An image processing apparatus for joining a plurality of images represented by first and second image data,
A first distortion correction unit that performs a process of correcting image distortion for the first and second image data;
The first image related to the first image data processed by the first distortion correction unit and the second image data related to the second image data processed by the first distortion correction unit. Pattern matching for performing a pattern matching process on a reference image indicating a reference area of the first image with respect to a comparison image indicating a comparison area of the second image in an overlapping area when the images are joined together And
A shift amount calculation unit that calculates a shift amount of the overlapping region by pattern matching processing by the pattern matching unit;
A parameter creating unit that creates a distortion correction parameter for correcting distortion of at least one of the first image and the second image according to the amount of deviation;
A second distortion correction unit that performs a process of correcting image distortion on at least one of the first and second image data using the distortion correction parameter generated by the parameter generation unit;
Have
The shift amount calculation unit performs the pattern matching using a test pattern used for the pattern matching process at least in the overlapping region of the first image and the second image. .   The image processing apparatus according to claim 1, wherein the test pattern includes a plurality of radial straight lines from the same center on concentric circles.   The image processing apparatus according to claim 1, wherein the test pattern is stored in a storage unit in the imaging apparatus when the image processing apparatus is assembled into a predetermined imaging apparatus.   The first and second images are hemispherical images, and the image created after the correction by the second distortion correction is an equirectangular projection image that is the source of the omnidirectional image. The image processing apparatus according to any one of claims 1 to 3. An image processing apparatus according to any one of claims 1 to 4,
A first imaging unit that sends the first image data obtained by photographing a subject to the image processing device;
A second imaging unit for sending the second image data obtained by photographing a subject to the image processing device;
A photographing apparatus having An image processing method for joining a plurality of images expressed by first and second image data,
A first distortion correction step for performing a process of correcting image distortion for each of the first and second image data;
The first image related to the first image data processed by the first distortion correction step and the second image data related to the second image data processed by the first distortion correction step.

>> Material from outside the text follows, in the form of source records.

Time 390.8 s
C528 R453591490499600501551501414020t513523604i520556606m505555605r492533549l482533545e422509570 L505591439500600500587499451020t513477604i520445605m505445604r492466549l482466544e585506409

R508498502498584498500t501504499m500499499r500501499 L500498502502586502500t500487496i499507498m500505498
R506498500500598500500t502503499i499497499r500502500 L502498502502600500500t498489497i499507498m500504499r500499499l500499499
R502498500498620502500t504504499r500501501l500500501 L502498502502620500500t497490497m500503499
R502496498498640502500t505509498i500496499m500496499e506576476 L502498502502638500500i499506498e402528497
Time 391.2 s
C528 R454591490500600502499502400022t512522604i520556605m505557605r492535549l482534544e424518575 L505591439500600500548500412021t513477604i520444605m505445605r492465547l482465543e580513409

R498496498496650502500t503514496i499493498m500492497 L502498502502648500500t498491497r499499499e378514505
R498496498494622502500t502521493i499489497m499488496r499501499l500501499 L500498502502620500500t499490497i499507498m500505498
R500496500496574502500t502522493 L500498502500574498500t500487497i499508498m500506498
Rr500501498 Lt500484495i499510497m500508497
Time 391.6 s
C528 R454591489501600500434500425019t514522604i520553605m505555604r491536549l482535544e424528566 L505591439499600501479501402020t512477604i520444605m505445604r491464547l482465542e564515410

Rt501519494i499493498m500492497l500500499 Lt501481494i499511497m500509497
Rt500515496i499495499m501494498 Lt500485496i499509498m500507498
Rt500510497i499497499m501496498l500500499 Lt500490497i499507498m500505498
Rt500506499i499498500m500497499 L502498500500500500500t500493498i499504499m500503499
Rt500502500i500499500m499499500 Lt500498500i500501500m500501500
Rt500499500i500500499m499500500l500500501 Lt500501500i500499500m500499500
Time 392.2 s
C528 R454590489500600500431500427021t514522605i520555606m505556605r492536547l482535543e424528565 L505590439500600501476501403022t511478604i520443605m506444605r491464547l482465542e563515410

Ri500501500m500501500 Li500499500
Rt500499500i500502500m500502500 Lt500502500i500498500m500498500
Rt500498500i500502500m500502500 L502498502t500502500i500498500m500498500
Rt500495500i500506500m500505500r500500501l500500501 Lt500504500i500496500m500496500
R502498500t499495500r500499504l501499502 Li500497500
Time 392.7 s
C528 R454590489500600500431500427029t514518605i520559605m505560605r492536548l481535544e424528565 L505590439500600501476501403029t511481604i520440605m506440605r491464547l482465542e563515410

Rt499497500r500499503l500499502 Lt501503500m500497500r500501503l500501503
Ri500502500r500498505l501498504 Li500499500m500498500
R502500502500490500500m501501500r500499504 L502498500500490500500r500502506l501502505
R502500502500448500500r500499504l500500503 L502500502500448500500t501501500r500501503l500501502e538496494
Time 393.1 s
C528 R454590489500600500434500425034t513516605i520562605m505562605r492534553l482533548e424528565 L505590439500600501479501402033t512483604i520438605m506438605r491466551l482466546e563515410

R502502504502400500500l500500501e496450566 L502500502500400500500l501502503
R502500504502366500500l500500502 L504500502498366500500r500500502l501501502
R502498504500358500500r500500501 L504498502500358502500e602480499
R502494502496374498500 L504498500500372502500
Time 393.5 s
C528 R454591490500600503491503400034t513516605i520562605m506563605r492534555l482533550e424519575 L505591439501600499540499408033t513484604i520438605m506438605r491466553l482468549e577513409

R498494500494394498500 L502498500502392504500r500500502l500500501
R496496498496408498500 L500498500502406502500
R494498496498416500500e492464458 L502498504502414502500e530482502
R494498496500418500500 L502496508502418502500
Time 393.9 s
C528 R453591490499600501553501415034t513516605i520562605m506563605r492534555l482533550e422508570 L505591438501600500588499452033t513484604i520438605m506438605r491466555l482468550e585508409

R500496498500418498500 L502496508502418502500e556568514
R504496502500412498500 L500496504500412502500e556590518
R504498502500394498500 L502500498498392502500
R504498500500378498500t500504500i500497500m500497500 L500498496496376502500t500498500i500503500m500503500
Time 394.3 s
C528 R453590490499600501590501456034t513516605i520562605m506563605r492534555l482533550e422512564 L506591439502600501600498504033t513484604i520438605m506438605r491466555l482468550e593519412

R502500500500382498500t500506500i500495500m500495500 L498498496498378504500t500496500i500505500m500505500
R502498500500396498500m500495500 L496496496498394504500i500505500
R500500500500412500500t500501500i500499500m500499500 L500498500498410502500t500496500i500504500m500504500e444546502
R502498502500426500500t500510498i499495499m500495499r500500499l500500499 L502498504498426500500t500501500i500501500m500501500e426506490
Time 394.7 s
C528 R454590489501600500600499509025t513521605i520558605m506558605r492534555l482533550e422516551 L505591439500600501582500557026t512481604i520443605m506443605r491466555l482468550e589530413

By performing a pattern matching process on the reference image indicating the reference region of the first image with respect to the comparison image indicating the comparison region of the second image in the overlapping region when connecting the images. , A deviation amount calculating step for calculating a deviation amount of the overlapping area;
A parameter creating step for creating a distortion correction parameter for correcting the distortion of at least one of the first image and the second image in accordance with the shift amount;
A second distortion correction step for performing a process of correcting image distortion for at least one of the first and second image data using the distortion correction parameter created by the parameter creation step;
Run
The shift amount calculating step includes a process of performing the pattern matching using a test pattern used for the pattern matching process in at least the overlapping region of the first image and the second image. Image processing device.